Too many personal injury mediations are failing resolution simply because of the “math of mediation”.  And, the math is failing simply because many Defendant(s) cannot or will not justify an offer of sufficient monies to allow the Claimant to “net” any personal compensation for their unwanted injury due solely to allegedly excessive medical expense; and too often may not even offer enough to pay medical bills and liens incurred allegedly due solely to the unwanted incident (much less, attorneys fees and costs!).

The resultant trial is thus foreseeable.  It is the rare claimant’s attorney who can resolve any injury case where the bills and liens proffered by the treating healthcare providers cannot be paid.  The only choice remaining to such an injured party is to try the case.

This mediation-math-crisis may be a mindless backlash by the insurance industry at excessive medical costs; it may be (frankly, many times it is!) justified in any specific case.
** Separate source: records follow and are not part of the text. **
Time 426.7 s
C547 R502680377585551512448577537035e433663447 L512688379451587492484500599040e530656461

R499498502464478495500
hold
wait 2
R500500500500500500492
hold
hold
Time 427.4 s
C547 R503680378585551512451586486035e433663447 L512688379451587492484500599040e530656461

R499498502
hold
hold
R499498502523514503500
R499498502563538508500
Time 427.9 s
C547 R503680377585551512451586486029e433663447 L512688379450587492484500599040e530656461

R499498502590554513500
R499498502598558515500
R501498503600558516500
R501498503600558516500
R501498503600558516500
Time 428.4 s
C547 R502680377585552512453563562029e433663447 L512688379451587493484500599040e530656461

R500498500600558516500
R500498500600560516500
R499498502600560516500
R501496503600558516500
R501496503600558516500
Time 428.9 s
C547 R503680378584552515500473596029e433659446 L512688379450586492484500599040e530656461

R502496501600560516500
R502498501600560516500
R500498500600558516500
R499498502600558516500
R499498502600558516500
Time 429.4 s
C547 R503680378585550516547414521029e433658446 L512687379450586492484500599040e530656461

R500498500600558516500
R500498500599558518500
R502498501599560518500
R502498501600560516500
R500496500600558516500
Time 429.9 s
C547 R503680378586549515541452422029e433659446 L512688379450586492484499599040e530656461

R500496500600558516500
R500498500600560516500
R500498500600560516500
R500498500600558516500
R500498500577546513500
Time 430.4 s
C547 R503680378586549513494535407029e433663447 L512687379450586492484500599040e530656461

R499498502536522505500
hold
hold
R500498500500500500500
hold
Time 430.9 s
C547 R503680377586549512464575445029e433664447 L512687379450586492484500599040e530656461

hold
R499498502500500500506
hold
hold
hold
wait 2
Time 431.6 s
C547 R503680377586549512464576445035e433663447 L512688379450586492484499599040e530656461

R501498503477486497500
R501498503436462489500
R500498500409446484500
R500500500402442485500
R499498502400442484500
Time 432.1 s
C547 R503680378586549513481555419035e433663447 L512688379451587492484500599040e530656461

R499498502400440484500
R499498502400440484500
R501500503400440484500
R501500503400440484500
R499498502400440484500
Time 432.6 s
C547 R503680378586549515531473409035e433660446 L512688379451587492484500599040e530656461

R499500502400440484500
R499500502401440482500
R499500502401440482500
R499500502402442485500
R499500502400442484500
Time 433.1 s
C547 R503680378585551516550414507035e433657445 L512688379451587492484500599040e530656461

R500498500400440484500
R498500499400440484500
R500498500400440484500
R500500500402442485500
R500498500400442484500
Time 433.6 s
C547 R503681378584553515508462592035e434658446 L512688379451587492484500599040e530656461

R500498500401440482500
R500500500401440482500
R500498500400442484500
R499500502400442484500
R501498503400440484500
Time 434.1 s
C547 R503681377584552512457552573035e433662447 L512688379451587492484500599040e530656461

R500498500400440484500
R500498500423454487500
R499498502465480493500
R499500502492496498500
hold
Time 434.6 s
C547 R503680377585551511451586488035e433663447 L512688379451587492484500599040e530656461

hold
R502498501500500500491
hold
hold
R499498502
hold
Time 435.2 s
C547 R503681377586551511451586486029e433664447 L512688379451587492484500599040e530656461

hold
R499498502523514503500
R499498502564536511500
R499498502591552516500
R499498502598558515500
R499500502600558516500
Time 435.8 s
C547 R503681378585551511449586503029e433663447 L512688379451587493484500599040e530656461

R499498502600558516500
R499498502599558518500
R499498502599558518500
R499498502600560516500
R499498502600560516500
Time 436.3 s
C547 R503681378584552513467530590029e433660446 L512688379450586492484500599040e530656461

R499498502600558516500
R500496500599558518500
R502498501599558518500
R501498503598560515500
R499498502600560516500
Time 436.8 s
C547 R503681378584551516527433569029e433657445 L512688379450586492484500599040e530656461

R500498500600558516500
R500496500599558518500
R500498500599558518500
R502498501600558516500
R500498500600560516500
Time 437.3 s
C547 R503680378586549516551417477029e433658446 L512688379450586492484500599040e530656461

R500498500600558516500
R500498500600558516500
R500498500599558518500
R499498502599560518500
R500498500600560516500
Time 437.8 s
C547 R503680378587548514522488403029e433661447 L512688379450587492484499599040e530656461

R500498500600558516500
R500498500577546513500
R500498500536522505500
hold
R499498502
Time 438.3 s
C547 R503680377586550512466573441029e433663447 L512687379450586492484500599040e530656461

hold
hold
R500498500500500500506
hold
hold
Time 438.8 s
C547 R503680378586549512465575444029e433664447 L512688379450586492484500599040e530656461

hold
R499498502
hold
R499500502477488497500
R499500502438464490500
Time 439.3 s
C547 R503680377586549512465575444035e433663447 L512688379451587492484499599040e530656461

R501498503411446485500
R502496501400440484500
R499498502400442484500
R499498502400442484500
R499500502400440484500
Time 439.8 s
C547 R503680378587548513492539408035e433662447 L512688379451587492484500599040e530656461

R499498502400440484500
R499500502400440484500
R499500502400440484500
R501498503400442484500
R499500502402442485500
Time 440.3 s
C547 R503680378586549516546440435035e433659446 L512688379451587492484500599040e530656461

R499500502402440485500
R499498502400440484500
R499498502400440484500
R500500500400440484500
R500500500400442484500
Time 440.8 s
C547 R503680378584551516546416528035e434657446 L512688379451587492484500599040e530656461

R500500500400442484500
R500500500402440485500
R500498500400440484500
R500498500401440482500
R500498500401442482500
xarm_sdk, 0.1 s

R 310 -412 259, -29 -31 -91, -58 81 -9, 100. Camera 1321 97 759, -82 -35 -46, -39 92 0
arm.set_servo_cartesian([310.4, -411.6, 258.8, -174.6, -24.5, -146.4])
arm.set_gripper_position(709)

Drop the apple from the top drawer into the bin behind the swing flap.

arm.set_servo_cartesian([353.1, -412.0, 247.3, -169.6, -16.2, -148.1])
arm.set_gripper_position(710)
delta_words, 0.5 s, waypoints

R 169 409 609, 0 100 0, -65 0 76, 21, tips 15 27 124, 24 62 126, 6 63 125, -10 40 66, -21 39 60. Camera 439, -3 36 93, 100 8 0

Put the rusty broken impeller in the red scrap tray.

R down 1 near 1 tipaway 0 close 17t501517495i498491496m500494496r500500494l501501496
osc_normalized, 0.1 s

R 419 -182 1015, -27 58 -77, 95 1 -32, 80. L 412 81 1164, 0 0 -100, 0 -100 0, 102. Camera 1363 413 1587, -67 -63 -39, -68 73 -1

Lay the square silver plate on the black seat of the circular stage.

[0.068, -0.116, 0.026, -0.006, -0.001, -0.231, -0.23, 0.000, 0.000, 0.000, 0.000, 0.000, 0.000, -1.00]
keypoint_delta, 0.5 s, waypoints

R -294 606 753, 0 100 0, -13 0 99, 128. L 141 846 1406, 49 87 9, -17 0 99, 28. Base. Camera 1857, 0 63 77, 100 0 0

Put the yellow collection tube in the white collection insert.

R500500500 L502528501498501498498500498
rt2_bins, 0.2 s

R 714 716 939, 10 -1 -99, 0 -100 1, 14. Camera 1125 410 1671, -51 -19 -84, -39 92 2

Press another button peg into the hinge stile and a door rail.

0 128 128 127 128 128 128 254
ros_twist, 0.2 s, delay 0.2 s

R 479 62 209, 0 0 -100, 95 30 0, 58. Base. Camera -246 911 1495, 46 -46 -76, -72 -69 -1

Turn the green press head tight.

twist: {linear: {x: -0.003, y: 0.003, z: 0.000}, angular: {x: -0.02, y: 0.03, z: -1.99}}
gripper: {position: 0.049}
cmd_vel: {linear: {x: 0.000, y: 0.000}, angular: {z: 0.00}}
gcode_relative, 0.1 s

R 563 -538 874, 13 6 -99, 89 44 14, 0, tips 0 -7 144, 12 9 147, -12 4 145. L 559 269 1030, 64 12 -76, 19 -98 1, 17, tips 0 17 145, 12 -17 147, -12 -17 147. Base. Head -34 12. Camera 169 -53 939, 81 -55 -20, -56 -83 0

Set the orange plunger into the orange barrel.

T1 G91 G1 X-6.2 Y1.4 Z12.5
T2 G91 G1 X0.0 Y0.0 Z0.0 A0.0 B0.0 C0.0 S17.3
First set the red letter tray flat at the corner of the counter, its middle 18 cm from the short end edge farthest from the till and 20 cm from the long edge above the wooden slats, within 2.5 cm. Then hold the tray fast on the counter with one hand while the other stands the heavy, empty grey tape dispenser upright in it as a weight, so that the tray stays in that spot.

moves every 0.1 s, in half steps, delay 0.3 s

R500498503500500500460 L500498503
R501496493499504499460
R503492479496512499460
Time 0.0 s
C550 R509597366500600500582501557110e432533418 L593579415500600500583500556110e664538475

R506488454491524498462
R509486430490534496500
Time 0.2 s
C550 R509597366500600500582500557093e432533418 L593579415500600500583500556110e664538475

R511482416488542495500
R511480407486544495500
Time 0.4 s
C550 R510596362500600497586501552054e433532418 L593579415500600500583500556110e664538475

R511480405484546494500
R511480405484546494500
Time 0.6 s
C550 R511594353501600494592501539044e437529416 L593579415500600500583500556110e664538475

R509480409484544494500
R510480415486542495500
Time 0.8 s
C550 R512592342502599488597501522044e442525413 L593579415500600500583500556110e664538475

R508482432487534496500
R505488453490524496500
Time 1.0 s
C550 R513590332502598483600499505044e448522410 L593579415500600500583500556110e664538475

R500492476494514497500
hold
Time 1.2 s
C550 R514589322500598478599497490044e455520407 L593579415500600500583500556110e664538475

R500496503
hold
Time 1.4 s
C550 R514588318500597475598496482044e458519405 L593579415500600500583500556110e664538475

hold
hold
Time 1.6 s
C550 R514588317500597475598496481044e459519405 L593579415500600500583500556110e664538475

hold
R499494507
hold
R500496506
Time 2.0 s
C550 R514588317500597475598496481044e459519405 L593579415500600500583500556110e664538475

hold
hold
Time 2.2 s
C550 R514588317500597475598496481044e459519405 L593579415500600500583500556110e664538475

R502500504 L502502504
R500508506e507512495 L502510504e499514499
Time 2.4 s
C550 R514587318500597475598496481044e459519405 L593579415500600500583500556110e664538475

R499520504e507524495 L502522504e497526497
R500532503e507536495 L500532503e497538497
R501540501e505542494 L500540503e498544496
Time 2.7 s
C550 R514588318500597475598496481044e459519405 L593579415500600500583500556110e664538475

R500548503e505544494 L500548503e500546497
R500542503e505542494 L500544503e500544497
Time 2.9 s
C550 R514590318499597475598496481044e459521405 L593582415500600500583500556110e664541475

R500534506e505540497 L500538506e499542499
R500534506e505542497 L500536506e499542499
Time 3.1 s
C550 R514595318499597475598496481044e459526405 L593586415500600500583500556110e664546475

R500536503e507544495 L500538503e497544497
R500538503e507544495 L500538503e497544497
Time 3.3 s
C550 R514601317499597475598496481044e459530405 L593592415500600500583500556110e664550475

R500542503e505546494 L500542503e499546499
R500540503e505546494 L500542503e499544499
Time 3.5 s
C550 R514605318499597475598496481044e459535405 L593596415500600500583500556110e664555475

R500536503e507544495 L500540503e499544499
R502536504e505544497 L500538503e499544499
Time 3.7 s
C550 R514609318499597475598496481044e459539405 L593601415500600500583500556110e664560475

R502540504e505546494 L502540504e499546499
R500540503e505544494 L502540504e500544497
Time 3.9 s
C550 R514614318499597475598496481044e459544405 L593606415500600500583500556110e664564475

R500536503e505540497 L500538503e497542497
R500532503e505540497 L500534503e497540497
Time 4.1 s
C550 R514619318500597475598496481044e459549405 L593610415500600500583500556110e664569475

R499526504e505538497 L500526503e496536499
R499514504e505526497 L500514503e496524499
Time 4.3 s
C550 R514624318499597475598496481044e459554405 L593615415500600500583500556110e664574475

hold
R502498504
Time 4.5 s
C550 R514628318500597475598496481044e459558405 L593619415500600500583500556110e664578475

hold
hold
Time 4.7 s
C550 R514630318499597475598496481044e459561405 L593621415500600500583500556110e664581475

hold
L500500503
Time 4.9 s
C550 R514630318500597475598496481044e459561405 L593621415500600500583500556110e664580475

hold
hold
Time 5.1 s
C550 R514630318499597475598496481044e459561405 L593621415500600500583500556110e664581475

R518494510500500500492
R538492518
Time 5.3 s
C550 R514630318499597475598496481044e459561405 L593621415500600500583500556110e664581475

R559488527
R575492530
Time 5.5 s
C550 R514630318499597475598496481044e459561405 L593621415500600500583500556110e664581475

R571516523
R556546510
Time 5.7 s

Unfortunately, it is ending too many negotiations with almost always totally needless trials.

No injured party asks to be an injured party.  And, sadly, today, despite many alternatives and choices, the majority of those injured parties simply have no means to pay for health care!  (Like savings, healthcare seems to be one of the last choices most make when parceling out their “disposable income”.  And most young people do not even consider it)

Automobile drivers, however, will purchase liability coverage (many states require it!).  Property owners are often contractually obligated to purchase liability coverage.  And, third-party liability insurance clearly remains a highly profitable enterprise or there would not be so many alternatives to purchase!

Thus, all of the rational participants in every personal injury matter need to rethink,  and early, how they must approach any personal injury matter and its resultant medical bills, to increase all opportunities for success in resolution without trial.

It must begin with injured parties and their representatives, where possible, making wise selection of healthcare providers and carefully monitoring unnecessary medical treatment or excessive expense.   Claimants must treat only as actually required for a return to health.  Claimant’s attorneys must confine their legal direction of their clients to emphasize proper medical treatment over merely large bills.

Ironically, most healthcare providers also try to avoid the court system like the plague; it is both foreign to them and to most not economically worthwhile.  (Except to many “medical-legal experts” who generally make more money as experts than as practitioners!)

It is thus time that hospitals, physicians and all allied healthcare services recognize their own obligation in this process.  Healthcare providers  who accept treatment responsibility for injured persons, must perform it reasonably in keeping with known community standards and resist any temptation of gaming the system for any collateral purpose.

But, insurers must also accept how little control any injured party or their representative have for the choice of most of their caregivers, or the amount of any medical bill charged to them by those providers.  They could help by selling more medical pay benefits and more timely payment of medical bill assistance, even partial advance payments, to allow better healthcare choices to an injured party.

And, insurers must stop blindly choosing, on a volume basis,  to pay attorneys and medical-legal experts to delay fair resolution rather than timely resolving those matters they know they could and should.

In the end, it will require the entire body all of the participants in the personal injury field, working together, not at odds with each other, to first avoid,  then aggressively control excesses of treatment and billing.

If everyone does not contribute, and soon, our courtrooms will be the foreseeable end destination of too many more otherwise resolvable matters.  If so, everyone, except those who game the system, will continue to be the losers.

Dan, from Yeehaw Junction/Lake Wales, Florida.